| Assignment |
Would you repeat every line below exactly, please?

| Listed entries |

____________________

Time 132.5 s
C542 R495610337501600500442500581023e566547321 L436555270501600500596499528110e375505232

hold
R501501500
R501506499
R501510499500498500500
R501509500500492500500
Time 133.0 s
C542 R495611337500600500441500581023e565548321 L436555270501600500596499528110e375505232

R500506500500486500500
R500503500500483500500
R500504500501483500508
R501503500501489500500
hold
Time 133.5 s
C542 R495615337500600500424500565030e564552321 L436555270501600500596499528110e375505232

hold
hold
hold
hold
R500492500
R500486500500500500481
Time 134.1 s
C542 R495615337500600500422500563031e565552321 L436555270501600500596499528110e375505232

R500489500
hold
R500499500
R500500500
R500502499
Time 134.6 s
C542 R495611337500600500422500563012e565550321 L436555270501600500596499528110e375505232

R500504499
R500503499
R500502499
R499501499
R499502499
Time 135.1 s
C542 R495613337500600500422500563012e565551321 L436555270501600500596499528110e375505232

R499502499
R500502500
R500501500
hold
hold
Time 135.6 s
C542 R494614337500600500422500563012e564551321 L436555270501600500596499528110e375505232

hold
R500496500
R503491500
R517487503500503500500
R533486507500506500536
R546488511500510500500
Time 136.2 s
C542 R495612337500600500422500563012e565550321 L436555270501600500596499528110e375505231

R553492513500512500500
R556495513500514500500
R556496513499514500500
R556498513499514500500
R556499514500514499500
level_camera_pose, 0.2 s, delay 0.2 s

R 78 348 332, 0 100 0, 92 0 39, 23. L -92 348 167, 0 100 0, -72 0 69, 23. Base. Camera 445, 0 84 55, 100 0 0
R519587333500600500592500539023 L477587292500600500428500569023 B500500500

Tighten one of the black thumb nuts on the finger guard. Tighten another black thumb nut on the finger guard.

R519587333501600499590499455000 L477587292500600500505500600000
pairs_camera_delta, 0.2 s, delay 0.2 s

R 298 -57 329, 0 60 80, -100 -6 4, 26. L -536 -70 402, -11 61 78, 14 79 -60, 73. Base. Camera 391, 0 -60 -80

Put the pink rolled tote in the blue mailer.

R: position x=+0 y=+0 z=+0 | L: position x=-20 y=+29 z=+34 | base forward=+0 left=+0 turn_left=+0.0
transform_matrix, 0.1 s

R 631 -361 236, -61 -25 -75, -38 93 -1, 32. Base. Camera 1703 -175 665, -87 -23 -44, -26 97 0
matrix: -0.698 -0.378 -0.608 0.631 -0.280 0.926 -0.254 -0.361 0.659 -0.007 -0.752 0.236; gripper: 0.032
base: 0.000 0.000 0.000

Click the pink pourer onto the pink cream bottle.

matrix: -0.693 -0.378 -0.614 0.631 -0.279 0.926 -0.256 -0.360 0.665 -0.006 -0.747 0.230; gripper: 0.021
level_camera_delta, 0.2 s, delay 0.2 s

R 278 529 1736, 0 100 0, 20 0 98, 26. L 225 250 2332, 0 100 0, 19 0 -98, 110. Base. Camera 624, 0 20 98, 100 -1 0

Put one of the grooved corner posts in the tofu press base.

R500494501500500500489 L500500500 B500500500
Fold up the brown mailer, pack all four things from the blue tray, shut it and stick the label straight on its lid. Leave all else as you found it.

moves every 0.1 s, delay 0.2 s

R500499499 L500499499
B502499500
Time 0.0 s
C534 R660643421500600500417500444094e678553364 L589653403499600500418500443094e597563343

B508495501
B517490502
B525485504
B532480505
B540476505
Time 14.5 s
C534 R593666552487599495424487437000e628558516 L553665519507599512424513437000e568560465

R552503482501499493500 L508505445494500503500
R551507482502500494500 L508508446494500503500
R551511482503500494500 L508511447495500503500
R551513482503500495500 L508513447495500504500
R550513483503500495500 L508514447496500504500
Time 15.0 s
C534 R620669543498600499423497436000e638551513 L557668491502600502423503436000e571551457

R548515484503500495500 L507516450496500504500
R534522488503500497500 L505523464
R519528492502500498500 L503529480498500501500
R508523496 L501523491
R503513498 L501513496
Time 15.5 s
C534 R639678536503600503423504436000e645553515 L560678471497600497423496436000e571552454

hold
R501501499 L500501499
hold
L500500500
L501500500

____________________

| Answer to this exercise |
Time 132.5 s
C542 R495610337501600500442500581023e566547321 L436555270501600500596499528110e375505232

hold
R501501500
R501506499
R501510499500498500500
R501509500500492500500
Time 133.0 s
C542 R495611337500600500441500581023e565548321 L436555270501600500596499528110e375505232

R500506500500486500500
R500503500500483500500
R500504500501483500508
R501503500501489500500
hold
Time 133.5 s
C542 R495615337500600500424500565030e564552321 L436555270501600500596499528110e375505232

hold
hold
hold
hold
R500492500
R500486500500500500481
Time 134.1 s
C542 R495615337500600500422500563031e565552321 L436555270501600500596499528110e375505232

R500489500
hold
R500499500
R500500500
R500502499
Time 134.6 s
C542 R495611337500600500422500563012e565550321 L436555270501600500596499528110e375505232

R500504499
R500503499
R500502499
R499501499
R499502499
Time 135.1 s
C542 R495613337500600500422500563012e565551321 L436555270501600500596499528110e375505232

R499502499
R500502500
R500501500
hold
hold
Time 135.6 s
C542 R494614337500600500422500563012e564551321 L436555270501600500596499528110e375505232

hold
R500496500
R503491500
R517487503500503500500
R533486507500506500536
R546488511500510500500
Time 136.2 s
C542 R495612337500600500422500563012e565550321 L436555270501600500596499528110e375505231

R553492513500512500500
R556495513500514500500
R556496513499514500500
R556498513499514500500
R556499514500514499500
level_camera_pose, 0.2 s, delay 0.2 s

R 78 348 332, 0 100 0, 92 0 39, 23. L -92 348 167, 0 100 0, -72 0 69, 23. Base. Camera 445, 0 84 55, 100 0 0
R519587333500600500592500539023 L477587292500600500428500569023 B500500500

Tighten one of the black thumb nuts on the finger guard. Tighten another black thumb nut on the finger guard.

R519587333501600499590499455000 L477587292500600500505500600000
pairs_camera_delta, 0.2 s, delay 0.2 s

R 298 -57 329, 0 60 80, -100 -6 4, 26. L -536 -70 402, -11 61 78, 14 79 -60, 73. Base. Camera 391, 0 -60 -80

Put the pink rolled tote in the blue mailer.

R: position x=+0 y=+0 z=+0 | L: position x=-20 y=+29 z=+34 | base forward=+0 left=+0 turn_left=+0.0
transform_matrix, 0.1 s

R 631 -361 236, -61 -25 -75, -38 93 -1, 32. Base. Camera 1703 -175 665, -87 -23 -44, -26 97 0
matrix: -0.698 -0.378 -0.608 0.631 -0.280 0.926 -0.254 -0.361 0.659 -0.007 -0.752 0.236; gripper: 0.032
base: 0.000 0.000 0.000

Click the pink pourer onto the pink cream bottle.

matrix: -0.693 -0.378 -0.614 0.631 -0.279 0.926 -0.256 -0.360 0.665 -0.006 -0.747 0.230; gripper: 0.021
level_camera_delta, 0.2 s, delay 0.2 s

R 278 529 1736, 0 100 0, 20 0 98, 26. L 225 250 2332, 0 100 0, 19 0 -98, 110. Base. Camera 624, 0 20 98, 100 -1 0

Put one of the grooved corner posts in the tofu press base.

R500494501500500500489 L500500500 B500500500
Fold up the brown mailer, pack all four things from the blue tray, shut it and stick the label straight on its lid. Leave all else as you found it.

moves every 0.1 s, delay 0.2 s

R500499499 L500499499
B502499500
Time 0.0 s
C534 R660643421500600500417500444094e678553364 L589653403499600500418500443094e597563343

B508495501
B517490502
B525485504
B532480505
B540476505
Time 14.5 s
C534 R593666552487599495424487437000e628558516 L553665519507599512424513437000e568560465

R552503482501499493500 L508505445494500503500
R551507482502500494500 L508508446494500503500
R551511482503500494500 L508511447495500503500
R551513482503500495500 L508513447495500504500
R550513483503500495500 L508514447496500504500
Time 15.0 s
C534 R620669543498600499423497436000e638551513 L557668491502600502423503436000e571551457

R548515484503500495500 L507516450496500504500
R534522488503500497500 L505523464
R519528492502500498500 L503529480498500501500
R508523496 L501523491
R503513498 L501513496
Time 15.5 s
C534 R639678536503600503423504436000e645553515 L560678471497600497423496436000e571552454

hold
R501501499 L500501499
hold
L500500500
L501500500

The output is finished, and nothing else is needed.